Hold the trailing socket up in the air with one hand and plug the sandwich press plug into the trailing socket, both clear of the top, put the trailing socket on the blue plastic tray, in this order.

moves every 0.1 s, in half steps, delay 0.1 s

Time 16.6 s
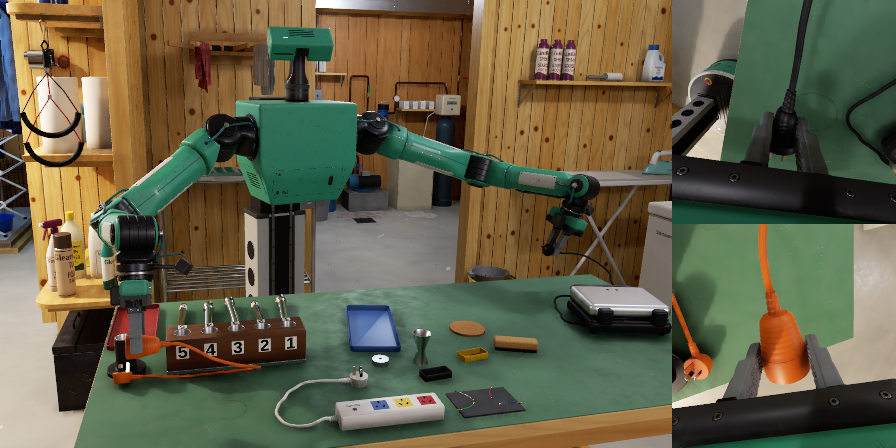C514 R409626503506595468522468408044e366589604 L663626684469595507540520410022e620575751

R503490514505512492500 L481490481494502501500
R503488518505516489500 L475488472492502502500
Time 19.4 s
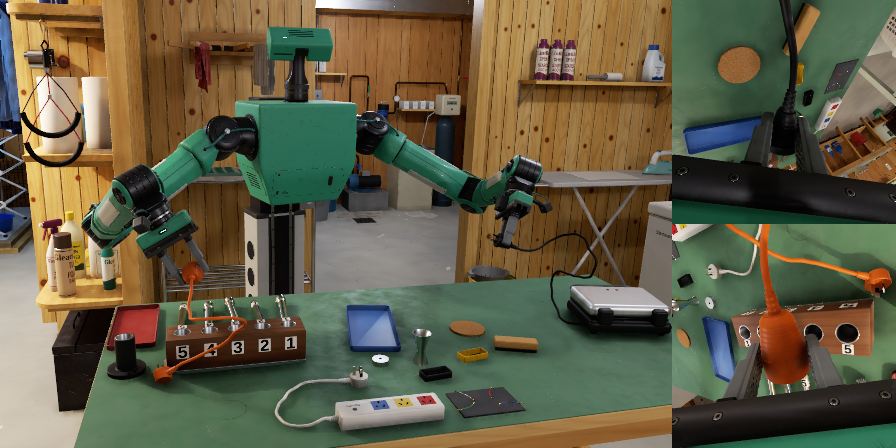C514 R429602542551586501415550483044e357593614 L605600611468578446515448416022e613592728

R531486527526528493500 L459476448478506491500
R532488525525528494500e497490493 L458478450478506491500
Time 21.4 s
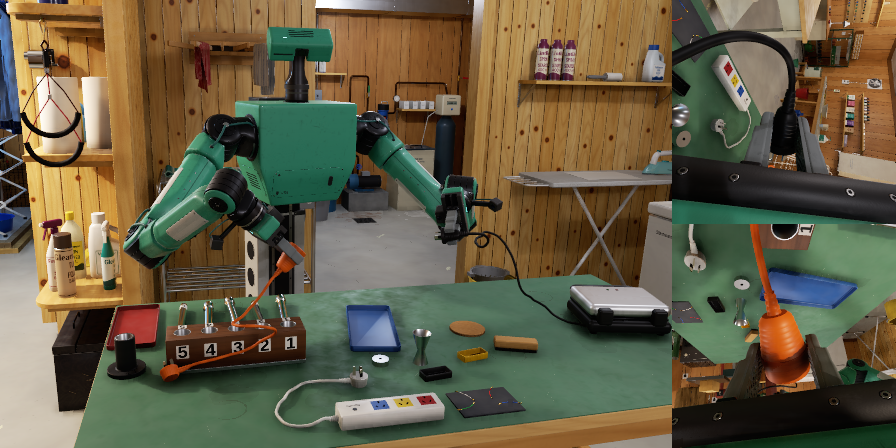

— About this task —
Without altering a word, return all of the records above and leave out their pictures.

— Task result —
Hold the trailing socket up in the air with one hand and plug the sandwich press plug into the trailing socket, both clear of the top, put the trailing socket on the blue plastic tray, in this order.

moves every 0.1 s, in half steps, delay 0.1 s

Time 16.6 s
C514 R409626503506595468522468408044e366589604 L663626684469595507540520410022e620575751

R503490514505512492500 L481490481494502501500
R503488518505516489500 L475488472492502502500
Time 19.4 s
C514 R429602542551586501415550483044e357593614 L605600611468578446515448416022e613592728

R531486527526528493500 L459476448478506491500
R532488525525528494500e497490493 L458478450478506491500
Time 21.4 s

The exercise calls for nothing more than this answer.